We provide two example cases in the folder `examples` in this repo. We have already provided the `cblaster` output files as well as the original query `fasta`.

In the first case, 1146 gene cluster hits from *Staphylococcus* spp. should be reduced to 22 non-redundant hits. Running the `cagecleaner` for this example is done like below

```
cd N398V589S066P61
cagecleaner -s session.json -o output -c 20
```
This should give the seven output files in a new subfolder `output`. This should take about 10' using 20 cores, depending on the download speed of your internet connection. This requires 1.2 GB of disk space and 1.7 GB of RAM.

```
$ dir -1 output
clusters.txt
filtered_binary.txt
filtered_session.txt
filtered_summary.txt
genome_cluster_sizes.txt
genome_cluster_status.txt
scaffold_assembly_pairs.txt
```

In the second case, we queried four genes from MIBiG entry BGC0000194 (actinorhodin from *Streptomyces coelicolor A3(2)*), which yielded 8934 gene cluster hits. `cagecleaner` should reduce this to 4847 hits in about 1.5 h using 20 cores. 28.5 GB of disk space and 27.6 GB of RAM are required for this example case.

```
cd actinorhodin
cagecleaner -s session.json -o output -c 20
```

## Citations

`cagecleaner` relies heavily on the `skDER` genome dereplication tool and its main dependendy `skani`, so we give these tools proper credit.
```
Salamzade, R., & Kalan, L. R. (2023). skDER: microbial genome dereplication approaches for comparative and metagenomic applications. https://doi.org/10.1101/2023.09.27.559801
Shaw, J., & Yu, Y. W. (2023). Fast and robust metagenomic sequence comparison through sparse chaining with skani. Nature Methods, 20(11), 1661–1665. https://doi.org/10.1038/s41592-023-02018-3
```

Please cite the `cagecleaner` manuscript:
```
In preparation
```

## License

`cagecleaner` is freely available under an MIT license.

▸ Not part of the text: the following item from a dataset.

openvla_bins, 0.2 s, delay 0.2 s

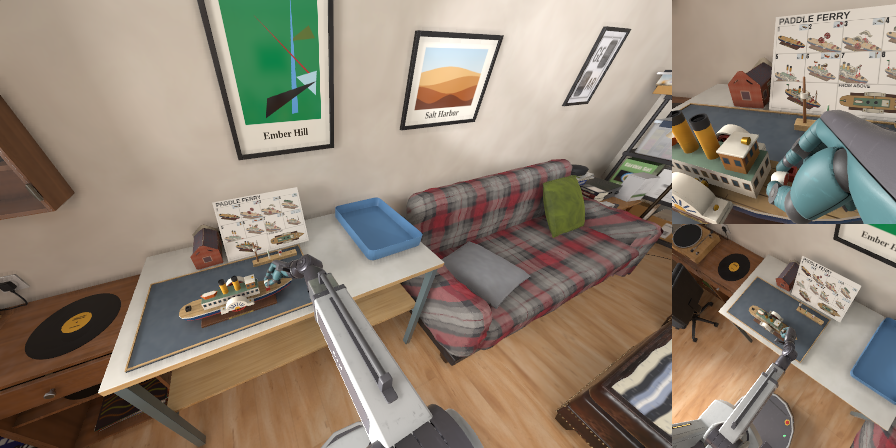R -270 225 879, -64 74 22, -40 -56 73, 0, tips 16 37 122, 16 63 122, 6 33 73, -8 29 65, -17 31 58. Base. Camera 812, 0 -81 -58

Use of the third-party software, libraries or code referred to in the References section above may be governed by separate terms and conditions or license provisions. Your use of the third-party software, libraries or code is subject to any such terms and you should check that you can comply with any applicable restrictions or terms and conditions before use.